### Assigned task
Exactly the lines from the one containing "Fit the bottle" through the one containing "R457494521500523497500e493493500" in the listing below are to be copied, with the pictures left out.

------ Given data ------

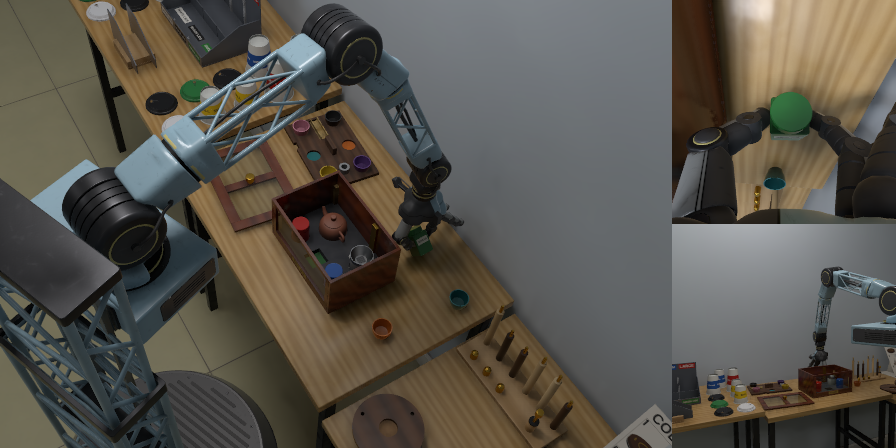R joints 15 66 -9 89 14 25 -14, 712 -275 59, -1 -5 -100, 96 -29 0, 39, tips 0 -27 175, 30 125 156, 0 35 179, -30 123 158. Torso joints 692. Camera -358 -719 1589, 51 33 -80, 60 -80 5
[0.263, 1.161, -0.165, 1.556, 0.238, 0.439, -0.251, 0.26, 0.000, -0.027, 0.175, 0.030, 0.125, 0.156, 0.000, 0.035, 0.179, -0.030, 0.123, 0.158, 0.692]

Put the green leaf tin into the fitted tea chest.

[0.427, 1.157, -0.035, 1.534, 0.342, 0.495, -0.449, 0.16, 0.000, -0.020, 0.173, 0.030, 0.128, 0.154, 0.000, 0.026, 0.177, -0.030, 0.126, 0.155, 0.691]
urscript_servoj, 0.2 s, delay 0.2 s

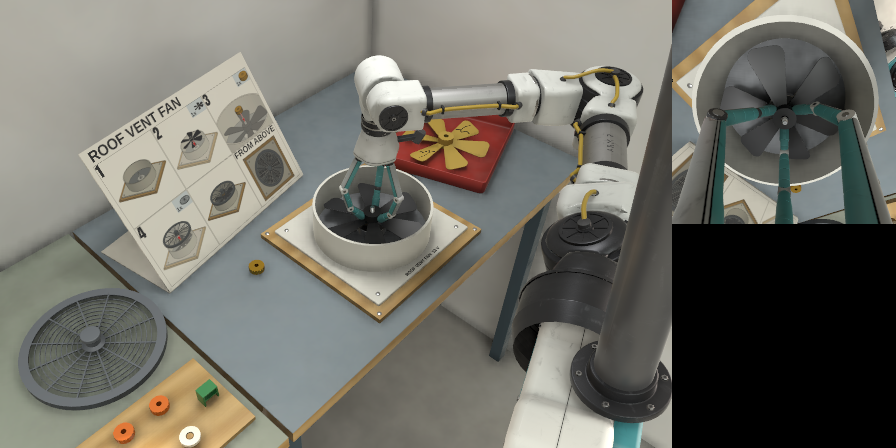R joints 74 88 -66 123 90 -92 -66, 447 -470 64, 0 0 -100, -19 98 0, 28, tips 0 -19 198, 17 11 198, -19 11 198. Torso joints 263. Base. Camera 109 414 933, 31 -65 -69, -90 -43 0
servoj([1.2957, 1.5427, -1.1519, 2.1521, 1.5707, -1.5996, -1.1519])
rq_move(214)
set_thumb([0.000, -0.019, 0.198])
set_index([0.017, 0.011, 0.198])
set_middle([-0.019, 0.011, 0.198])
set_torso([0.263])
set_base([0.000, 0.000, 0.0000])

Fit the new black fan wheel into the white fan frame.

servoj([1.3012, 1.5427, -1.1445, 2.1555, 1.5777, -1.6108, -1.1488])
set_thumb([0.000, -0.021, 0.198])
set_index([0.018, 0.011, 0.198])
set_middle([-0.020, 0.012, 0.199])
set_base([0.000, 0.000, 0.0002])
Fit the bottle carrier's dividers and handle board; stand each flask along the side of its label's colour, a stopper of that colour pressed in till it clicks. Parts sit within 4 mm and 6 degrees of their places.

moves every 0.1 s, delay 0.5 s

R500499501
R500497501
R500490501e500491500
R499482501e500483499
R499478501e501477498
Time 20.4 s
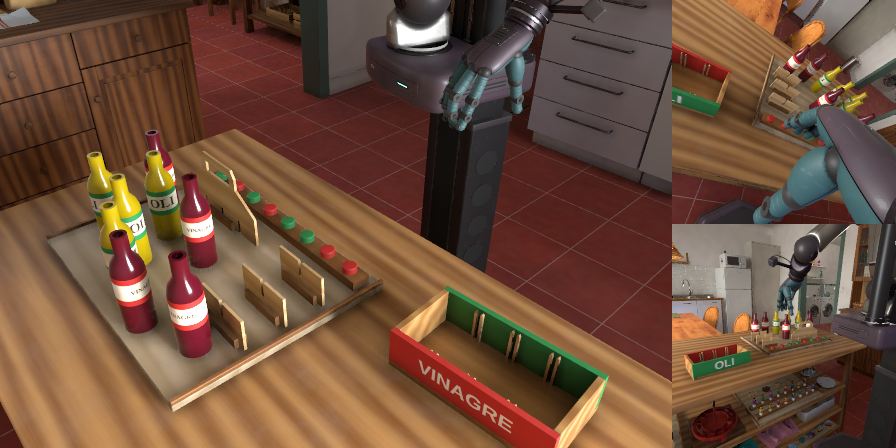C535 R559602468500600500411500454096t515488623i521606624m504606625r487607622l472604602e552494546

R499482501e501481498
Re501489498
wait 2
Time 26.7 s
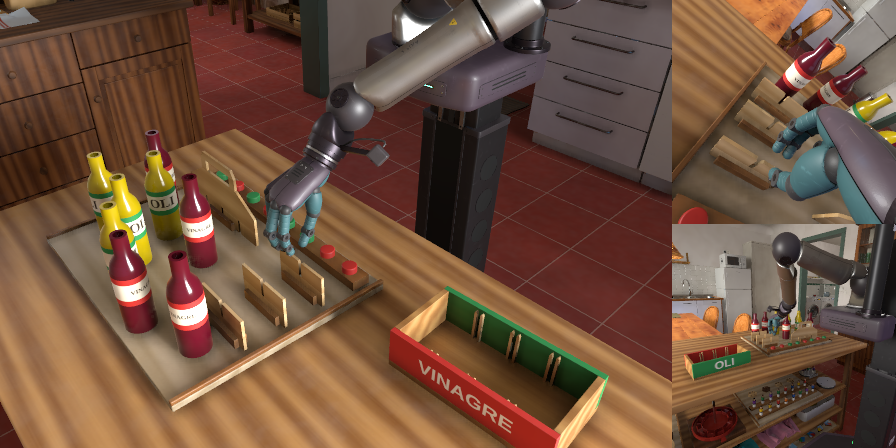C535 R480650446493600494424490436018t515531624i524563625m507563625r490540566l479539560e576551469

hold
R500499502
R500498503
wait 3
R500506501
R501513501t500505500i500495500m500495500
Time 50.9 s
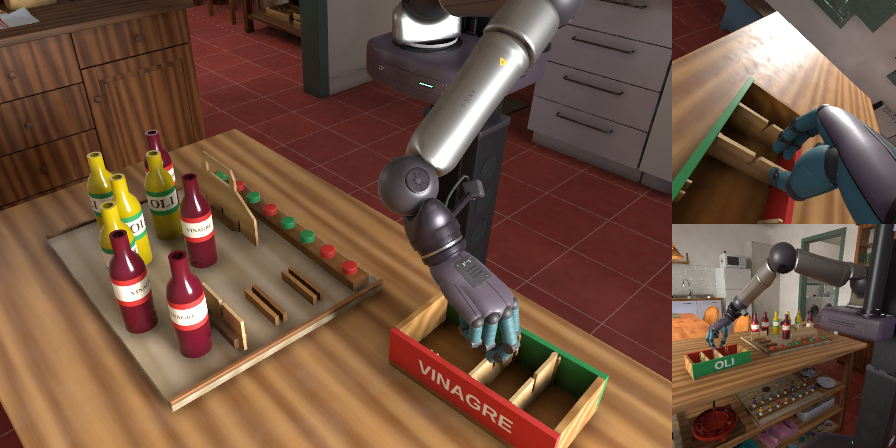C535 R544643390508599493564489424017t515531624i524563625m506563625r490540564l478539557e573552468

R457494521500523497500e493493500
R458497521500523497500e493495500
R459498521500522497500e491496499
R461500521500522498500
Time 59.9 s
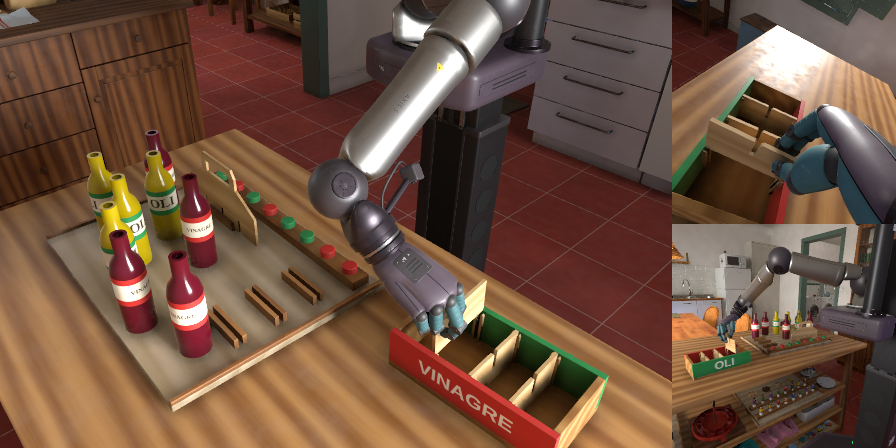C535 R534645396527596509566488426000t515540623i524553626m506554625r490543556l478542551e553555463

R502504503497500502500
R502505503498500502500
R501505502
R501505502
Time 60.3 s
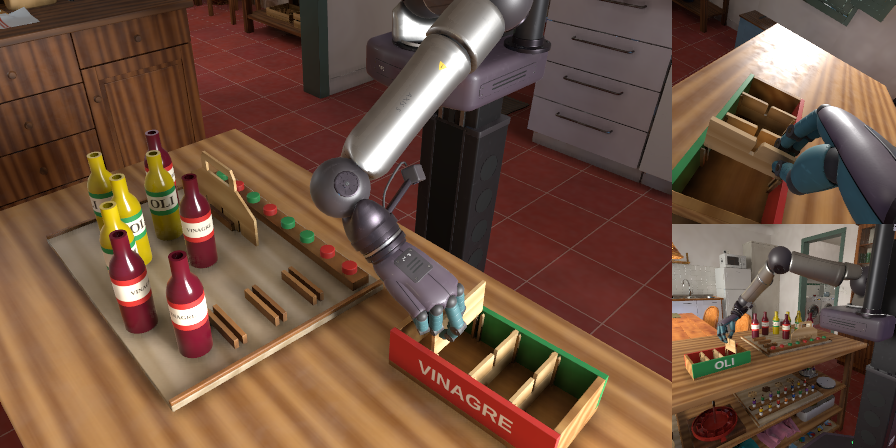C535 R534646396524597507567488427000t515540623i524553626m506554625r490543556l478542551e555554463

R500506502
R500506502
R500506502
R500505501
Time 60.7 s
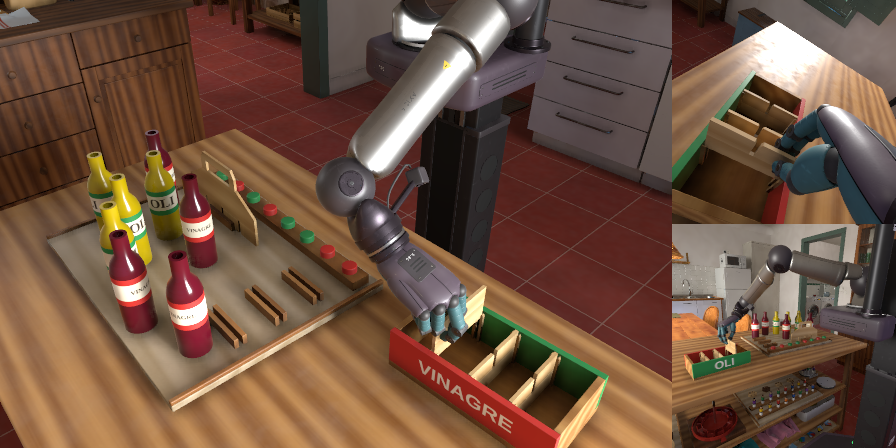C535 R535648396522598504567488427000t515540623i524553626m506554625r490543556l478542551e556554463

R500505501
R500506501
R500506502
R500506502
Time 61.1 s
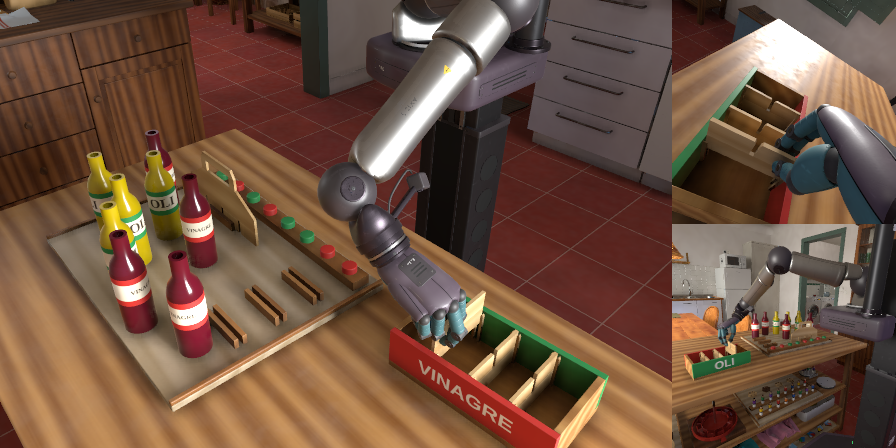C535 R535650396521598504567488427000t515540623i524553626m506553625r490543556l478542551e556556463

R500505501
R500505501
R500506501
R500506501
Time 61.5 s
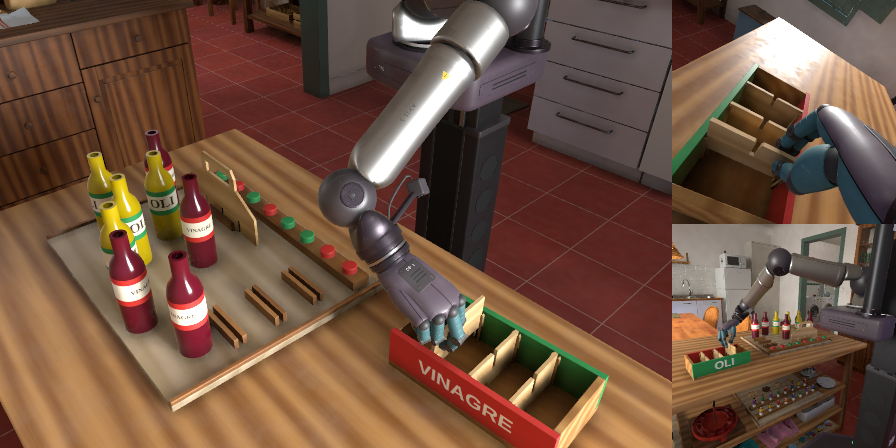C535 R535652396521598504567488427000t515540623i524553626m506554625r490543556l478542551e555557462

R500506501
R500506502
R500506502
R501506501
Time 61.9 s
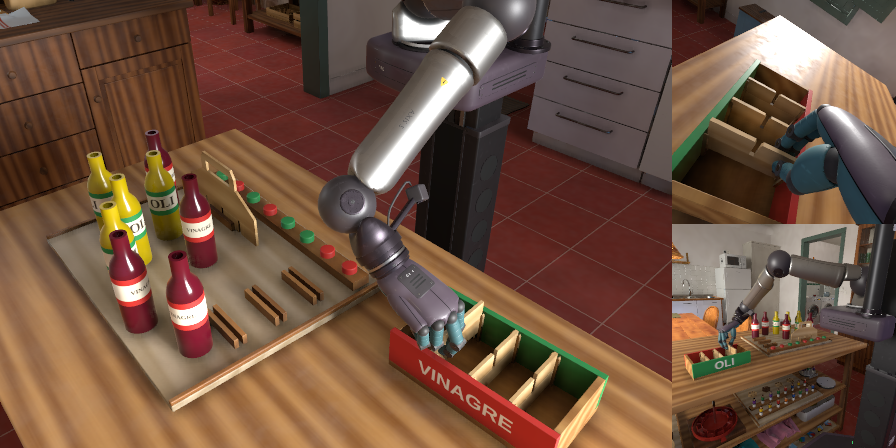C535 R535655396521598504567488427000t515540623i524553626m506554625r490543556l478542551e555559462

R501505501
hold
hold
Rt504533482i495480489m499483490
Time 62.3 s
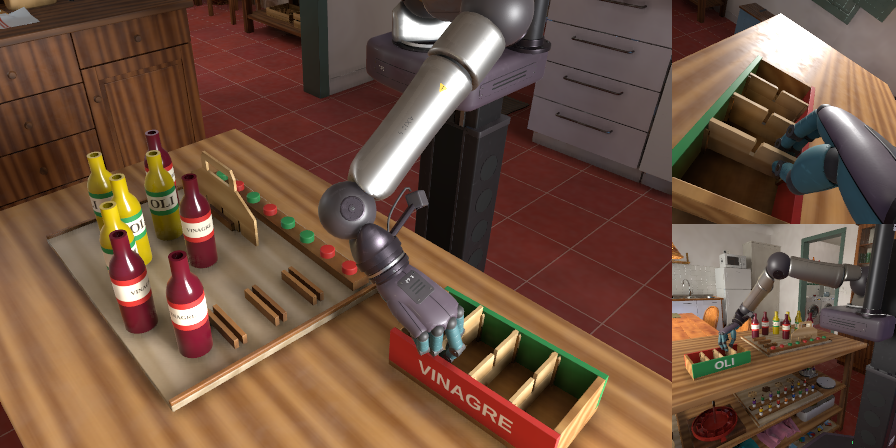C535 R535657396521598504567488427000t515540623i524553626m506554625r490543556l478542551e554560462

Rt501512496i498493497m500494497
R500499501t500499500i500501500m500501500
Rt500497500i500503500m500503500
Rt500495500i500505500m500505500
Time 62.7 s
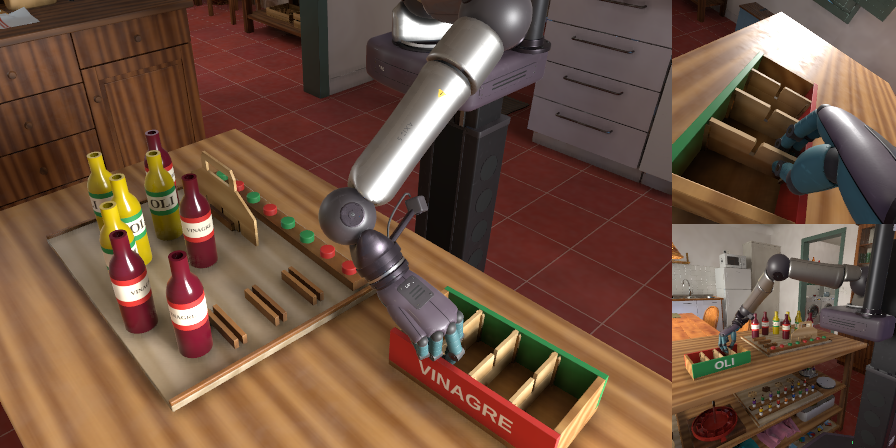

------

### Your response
Fit the bottle carrier's dividers and handle board; stand each flask along the side of its label's colour, a stopper of that colour pressed in till it clicks. Parts sit within 4 mm and 6 degrees of their places.

moves every 0.1 s, delay 0.5 s

R500499501
R500497501
R500490501e500491500
R499482501e500483499
R499478501e501477498
Time 20.4 s
C535 R559602468500600500411500454096t515488623i521606624m504606625r487607622l472604602e552494546

R499482501e501481498
Re501489498
wait 2
Time 26.7 s
C535 R480650446493600494424490436018t515531624i524563625m507563625r490540566l479539560e576551469

hold
R500499502
R500498503
wait 3
R500506501
R501513501t500505500i500495500m500495500
Time 50.9 s
C535 R544643390508599493564489424017t515531624i524563625m506563625r490540564l478539557e573552468

R457494521500523497500e493493500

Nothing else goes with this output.